The most significant impact, however, is on psychological safety. When leaders ignore feedback regularly, it tells people that management is pursuing an editorial line. If someone’s feedback is likely against that editorial line, they’ll often choose silence. People always weigh the present against the future. It doesn’t matter that feedback or speaking up can lead to a better workplace in the long run. If staying silent “feels safer,” then that’s what people will choose.

A climate in which people err on the side of silence — implicitly favouring self-protection and embarrassment avoidance over the possibility that one's input may be desperately needed in that moment — is a serious risk factor.


Encouraging the feedback loop

Running a retrospective meeting, a survey, or a focus group, is easy. It’s harder to follow up on the themes and actions that emerge. Every company and every leader has a finite capacity to deal with feedback. The first step is to acknowledge this finite capacity. It’s better to say, “There are some things we can’t change right now”, than to say, “All feedback is welcome”; only to ignore a heap of feedback. 

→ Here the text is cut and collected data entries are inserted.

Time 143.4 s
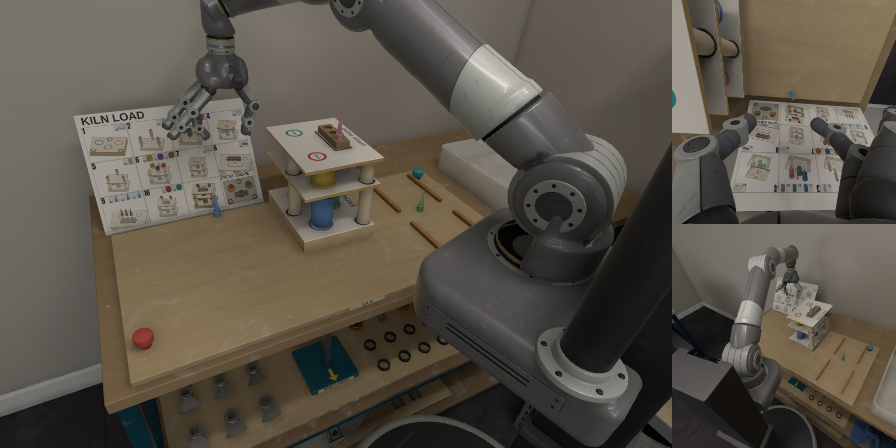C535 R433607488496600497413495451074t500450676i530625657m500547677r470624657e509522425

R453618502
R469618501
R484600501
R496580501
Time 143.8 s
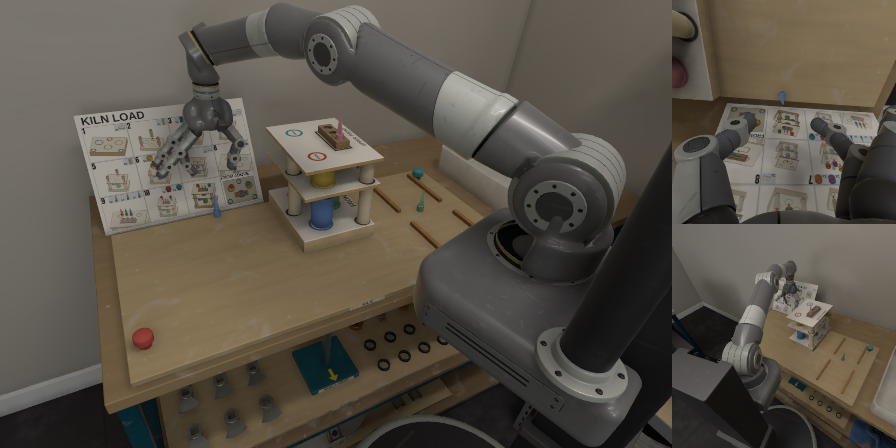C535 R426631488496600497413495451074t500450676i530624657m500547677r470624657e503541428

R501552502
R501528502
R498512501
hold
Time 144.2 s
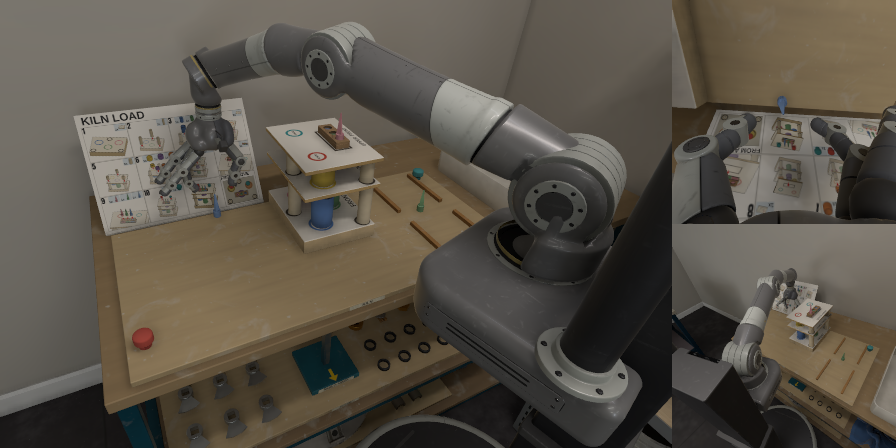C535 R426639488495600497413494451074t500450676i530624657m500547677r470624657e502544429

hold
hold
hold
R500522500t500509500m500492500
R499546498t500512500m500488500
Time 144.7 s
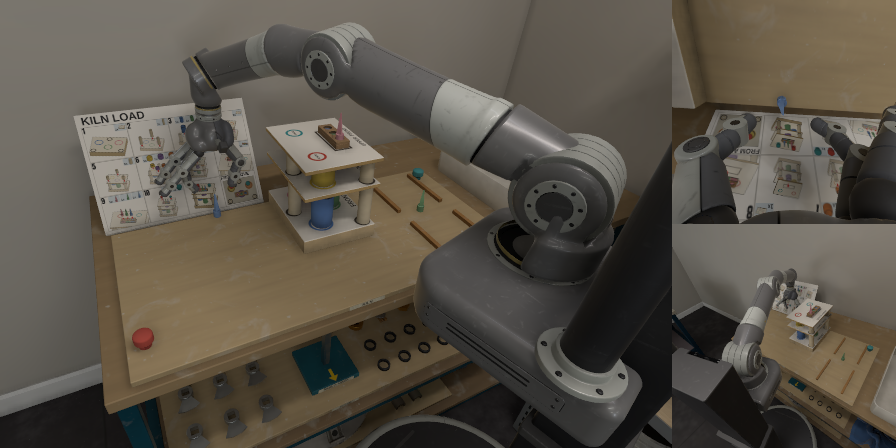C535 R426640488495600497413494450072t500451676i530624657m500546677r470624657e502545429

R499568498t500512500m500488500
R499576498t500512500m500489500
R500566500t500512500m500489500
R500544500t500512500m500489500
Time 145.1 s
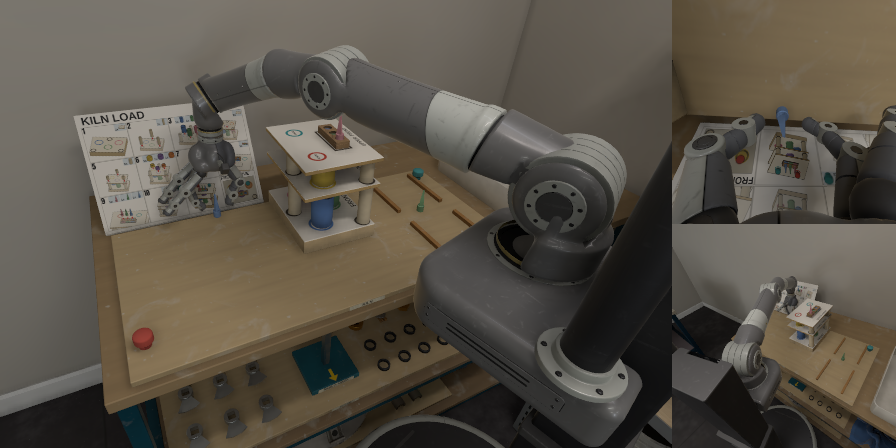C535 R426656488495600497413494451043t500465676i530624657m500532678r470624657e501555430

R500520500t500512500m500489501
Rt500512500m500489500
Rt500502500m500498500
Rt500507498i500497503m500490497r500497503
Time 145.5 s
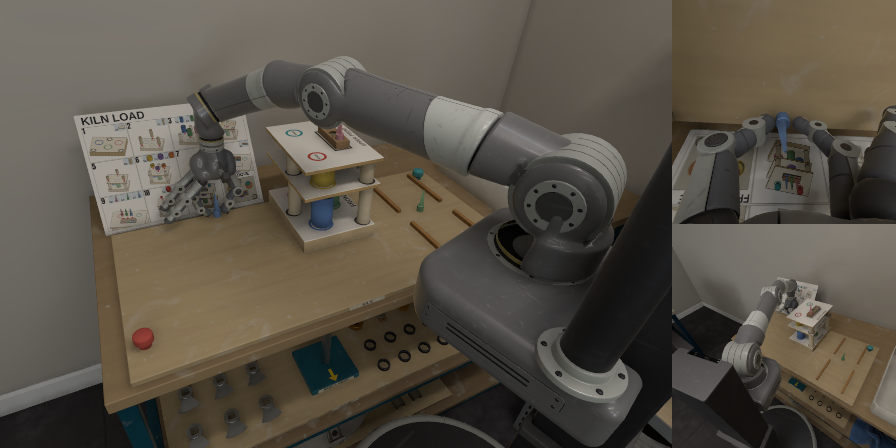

Candour helps. Once you’ve synthesised feedback, can you tell people what feedback you will act on? Can you explain why you won’t act on particular feedback? Maybe the feedback is misaligned to your team or company’s direction? What can you do to set the right expectations? Perhaps you will act on some input at a later time. Can you share that time horizon with people? The key is to acknowledge feedback. People are okay with being patient, but no one enjoys being ignored!

Transparency helps, too. For example, if you conduct retrospective meetings, where do you track the actions from these gatherings? Ideally, these actions should be on the team’s wall of work so they get the importance they deserve and the team can see progress on the issues they care about. The same principle applies to survey feedback, one-on-one meetings, skip-level meetings and focus groups. Make your actions transparent. Show people you’re addressing their feedback.

And last, don’t bite off more than you can chew. Don’t ask for more feedback before showing improvements or changes. You’re better off recruiting people to implement changes than wasting their time with a fresh round of feedback you’ll inevitably ignore. Each round of ignored feedback wastes time, eroding people’s trust, breaking the feedback loop, and creating feedback fatigue. 

Feedback is the backbone of any workplace that wants to be on top of its game. Be afraid, even terrified, of the contagion of silence — a serious risk factor, as Edmondson said. She also said, “It is far better for people to ask questions or raise concerns and be wrong than it is for them to hold back”, and that “for voice to be effective requires a culture of listening”. Do what Amy says. Listen. Acknowledge. Respond. You’ll see the reward in the feedback loop!